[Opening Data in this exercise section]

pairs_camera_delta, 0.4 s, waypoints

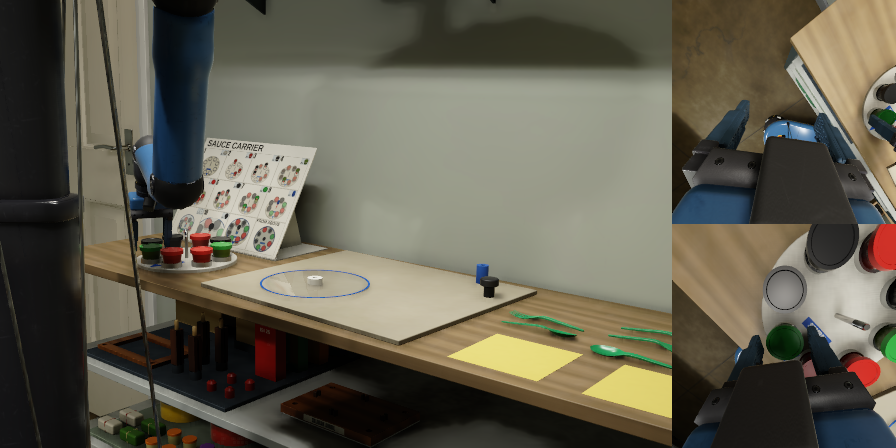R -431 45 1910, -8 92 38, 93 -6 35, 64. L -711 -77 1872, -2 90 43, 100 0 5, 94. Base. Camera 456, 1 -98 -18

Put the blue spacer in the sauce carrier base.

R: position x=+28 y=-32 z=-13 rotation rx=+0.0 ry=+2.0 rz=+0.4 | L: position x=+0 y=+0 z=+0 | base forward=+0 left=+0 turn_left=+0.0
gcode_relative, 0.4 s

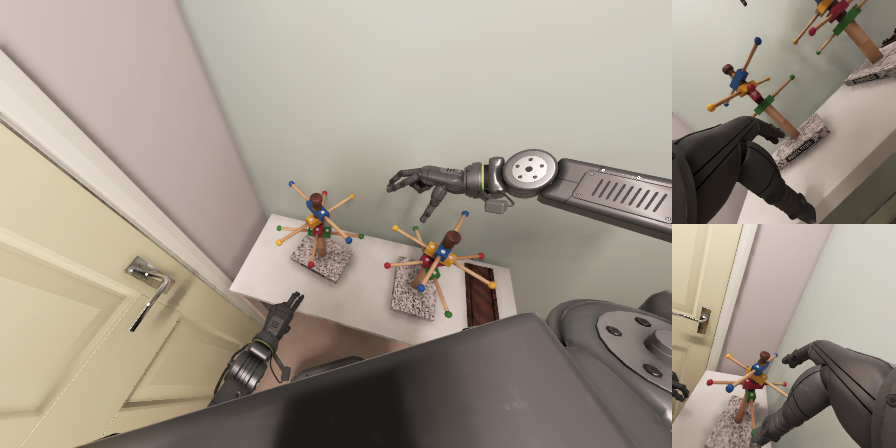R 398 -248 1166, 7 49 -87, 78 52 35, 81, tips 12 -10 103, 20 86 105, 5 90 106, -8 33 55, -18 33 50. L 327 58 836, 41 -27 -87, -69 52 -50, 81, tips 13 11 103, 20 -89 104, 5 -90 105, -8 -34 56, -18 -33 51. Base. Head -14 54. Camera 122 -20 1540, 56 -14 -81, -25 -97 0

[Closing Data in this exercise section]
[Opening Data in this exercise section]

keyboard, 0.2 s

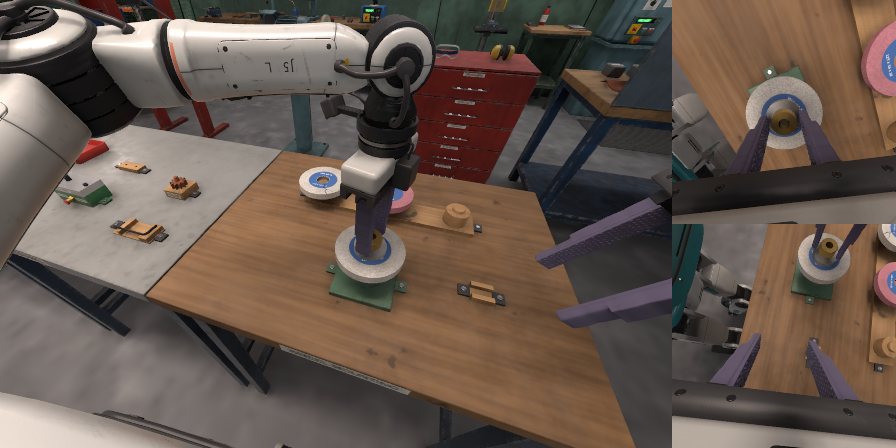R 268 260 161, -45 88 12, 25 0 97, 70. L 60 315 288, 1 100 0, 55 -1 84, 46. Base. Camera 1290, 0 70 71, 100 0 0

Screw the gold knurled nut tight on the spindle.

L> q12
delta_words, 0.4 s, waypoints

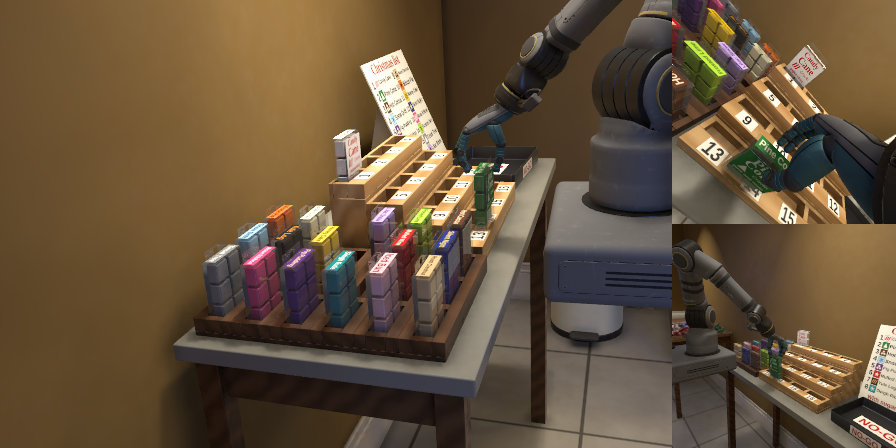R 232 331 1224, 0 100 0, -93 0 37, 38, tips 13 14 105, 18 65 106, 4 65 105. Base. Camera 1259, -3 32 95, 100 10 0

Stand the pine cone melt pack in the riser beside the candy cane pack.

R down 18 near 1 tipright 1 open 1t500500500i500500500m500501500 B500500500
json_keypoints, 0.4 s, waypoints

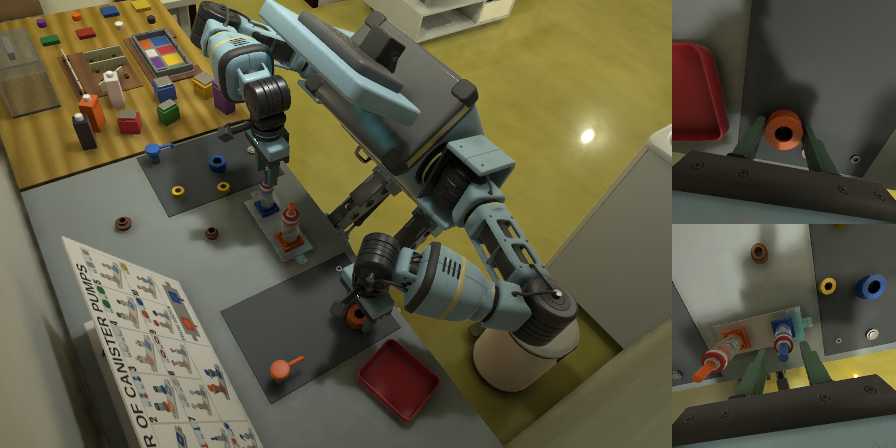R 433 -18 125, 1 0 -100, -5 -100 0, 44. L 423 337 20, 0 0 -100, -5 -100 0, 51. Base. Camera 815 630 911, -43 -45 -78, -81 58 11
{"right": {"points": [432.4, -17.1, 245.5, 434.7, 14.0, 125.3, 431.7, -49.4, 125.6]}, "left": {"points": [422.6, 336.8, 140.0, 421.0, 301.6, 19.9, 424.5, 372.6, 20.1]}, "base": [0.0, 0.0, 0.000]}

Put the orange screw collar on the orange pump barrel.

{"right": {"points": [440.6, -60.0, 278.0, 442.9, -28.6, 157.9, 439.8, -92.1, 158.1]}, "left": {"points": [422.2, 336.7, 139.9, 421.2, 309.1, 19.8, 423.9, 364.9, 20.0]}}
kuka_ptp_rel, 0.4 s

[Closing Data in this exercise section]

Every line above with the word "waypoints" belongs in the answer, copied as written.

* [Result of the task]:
pairs_camera_delta, 0.4 s, waypoints
delta_words, 0.4 s, waypoints
json_keypoints, 0.4 s, waypoints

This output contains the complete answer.